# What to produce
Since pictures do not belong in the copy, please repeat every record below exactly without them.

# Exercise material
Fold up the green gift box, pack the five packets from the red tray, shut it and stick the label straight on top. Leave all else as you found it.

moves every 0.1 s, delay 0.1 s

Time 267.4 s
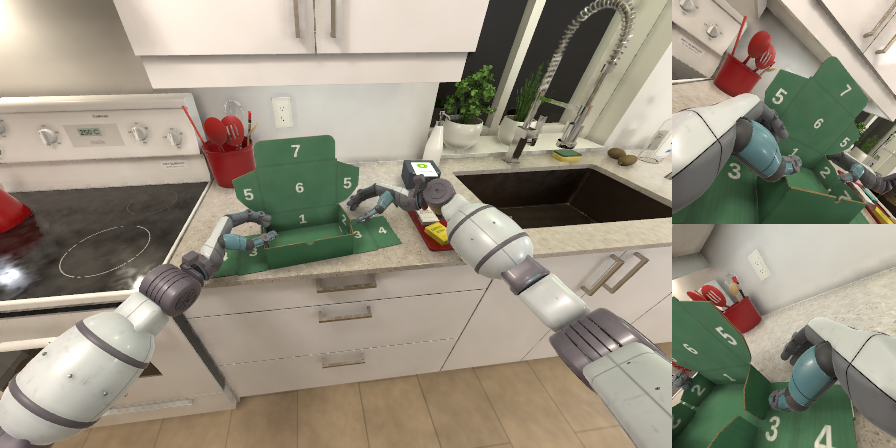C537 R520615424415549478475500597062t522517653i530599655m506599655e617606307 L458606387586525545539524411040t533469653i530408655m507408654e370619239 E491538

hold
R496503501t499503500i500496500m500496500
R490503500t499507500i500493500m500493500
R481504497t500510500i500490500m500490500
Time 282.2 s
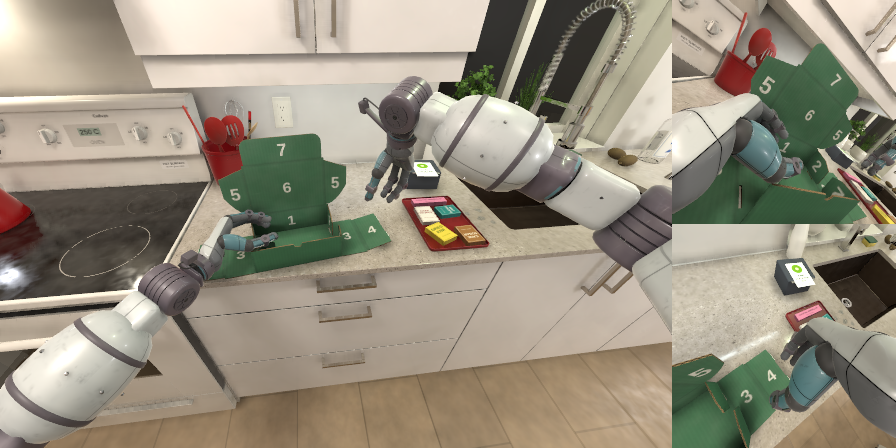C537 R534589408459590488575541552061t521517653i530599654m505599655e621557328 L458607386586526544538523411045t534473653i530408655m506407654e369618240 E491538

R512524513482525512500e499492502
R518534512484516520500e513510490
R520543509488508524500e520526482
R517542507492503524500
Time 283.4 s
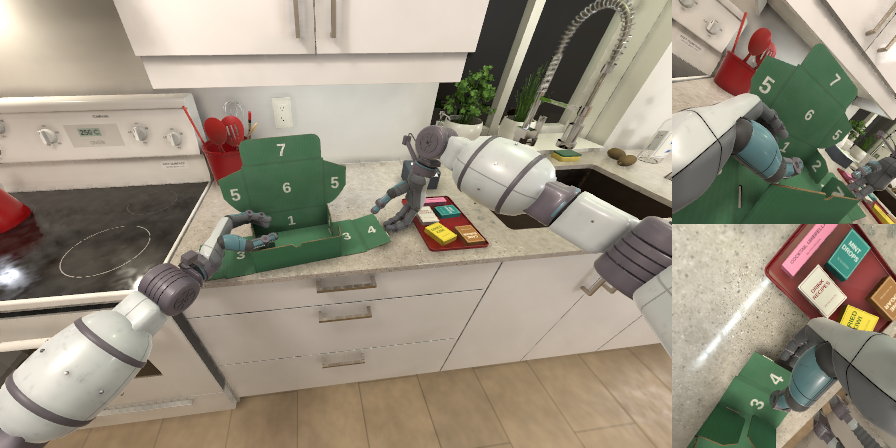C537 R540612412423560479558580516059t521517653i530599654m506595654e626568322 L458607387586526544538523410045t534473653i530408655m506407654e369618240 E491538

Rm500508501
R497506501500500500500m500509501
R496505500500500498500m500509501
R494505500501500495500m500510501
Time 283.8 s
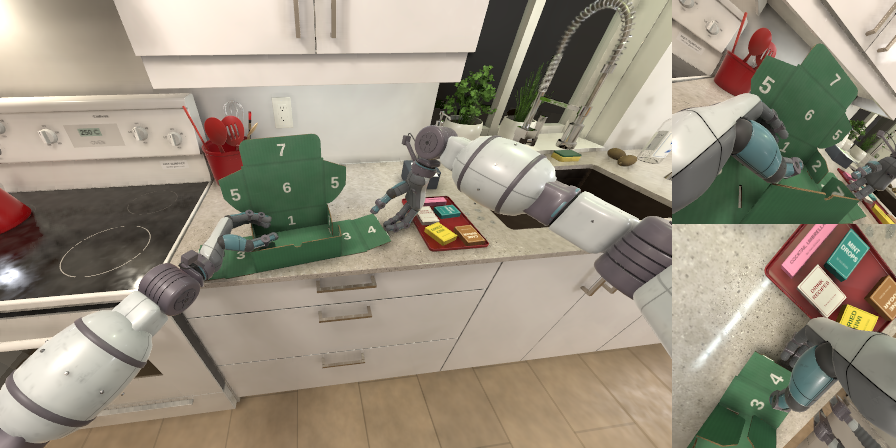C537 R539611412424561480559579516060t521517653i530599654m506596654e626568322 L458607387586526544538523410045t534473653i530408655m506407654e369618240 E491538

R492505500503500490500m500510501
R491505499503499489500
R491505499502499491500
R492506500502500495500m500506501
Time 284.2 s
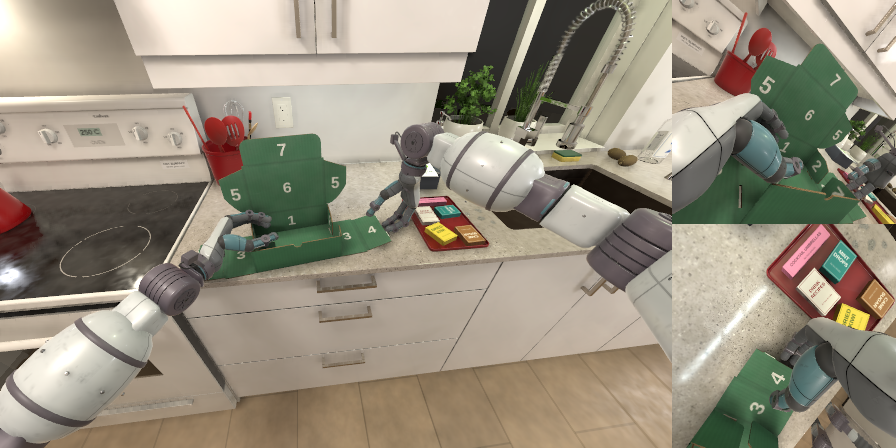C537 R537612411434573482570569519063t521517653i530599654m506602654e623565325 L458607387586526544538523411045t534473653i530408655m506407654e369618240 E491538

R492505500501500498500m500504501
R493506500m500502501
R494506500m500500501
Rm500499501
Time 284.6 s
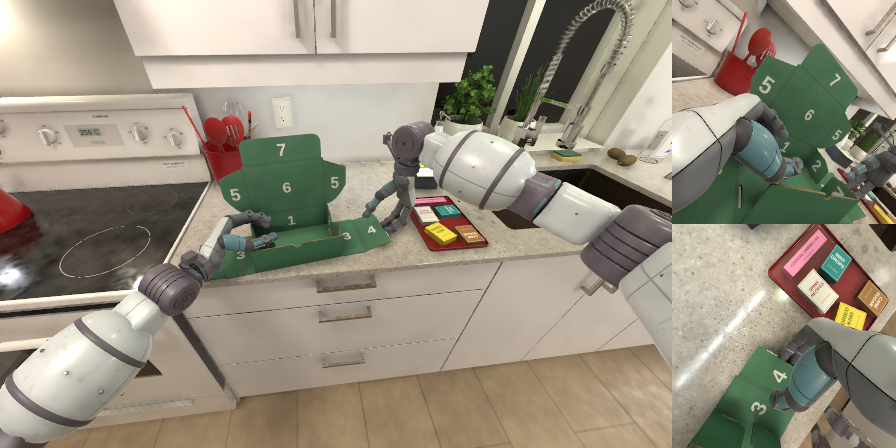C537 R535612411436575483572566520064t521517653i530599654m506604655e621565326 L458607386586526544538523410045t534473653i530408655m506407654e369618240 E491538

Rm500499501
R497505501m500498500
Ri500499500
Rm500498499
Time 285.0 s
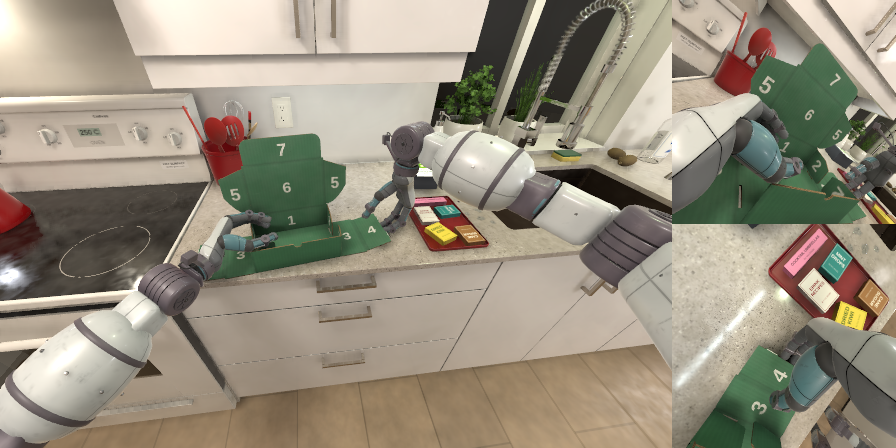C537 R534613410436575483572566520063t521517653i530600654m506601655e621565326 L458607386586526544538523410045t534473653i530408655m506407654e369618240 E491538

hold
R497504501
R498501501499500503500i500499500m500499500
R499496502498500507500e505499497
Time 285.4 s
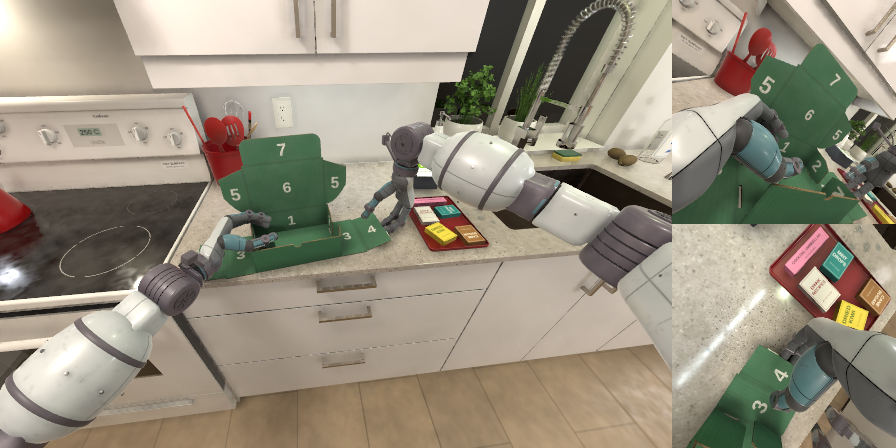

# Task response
Fold up the green gift box, pack the five packets from the red tray, shut it and stick the label straight on top. Leave all else as you found it.

moves every 0.1 s, delay 0.1 s

Time 267.4 s
C537 R520615424415549478475500597062t522517653i530599655m506599655e617606307 L458606387586525545539524411040t533469653i530408655m507408654e370619239 E491538

hold
R496503501t499503500i500496500m500496500
R490503500t499507500i500493500m500493500
R481504497t500510500i500490500m500490500
Time 282.2 s
C537 R534589408459590488575541552061t521517653i530599654m505599655e621557328 L458607386586526544538523411045t534473653i530408655m506407654e369618240 E491538

R512524513482525512500e499492502
R518534512484516520500e513510490
R520543509488508524500e520526482
R517542507492503524500
Time 283.4 s
C537 R540612412423560479558580516059t521517653i530599654m506595654e626568322 L458607387586526544538523410045t534473653i530408655m506407654e369618240 E491538

Rm500508501
R497506501500500500500m500509501
R496505500500500498500m500509501
R494505500501500495500m500510501
Time 283.8 s
C537 R539611412424561480559579516060t521517653i530599654m506596654e626568322 L458607387586526544538523410045t534473653i530408655m506407654e369618240 E491538

R492505500503500490500m500510501
R491505499503499489500
R491505499502499491500
R492506500502500495500m500506501
Time 284.2 s
C537 R537612411434573482570569519063t521517653i530599654m506602654e623565325 L458607387586526544538523411045t534473653i530408655m506407654e369618240 E491538

R492505500501500498500m500504501
R493506500m500502501
R494506500m500500501
Rm500499501
Time 284.6 s
C537 R535612411436575483572566520064t521517653i530599654m506604655e621565326 L458607386586526544538523410045t534473653i530408655m506407654e369618240 E491538

Rm500499501
R497505501m500498500
Ri500499500
Rm500498499
Time 285.0 s
C537 R534613410436575483572566520063t521517653i530600654m506601655e621565326 L458607386586526544538523410045t534473653i530408655m506407654e369618240 E491538

hold
R497504501
R498501501499500503500i500499500m500499500
R499496502498500507500e505499497
Time 285.4 s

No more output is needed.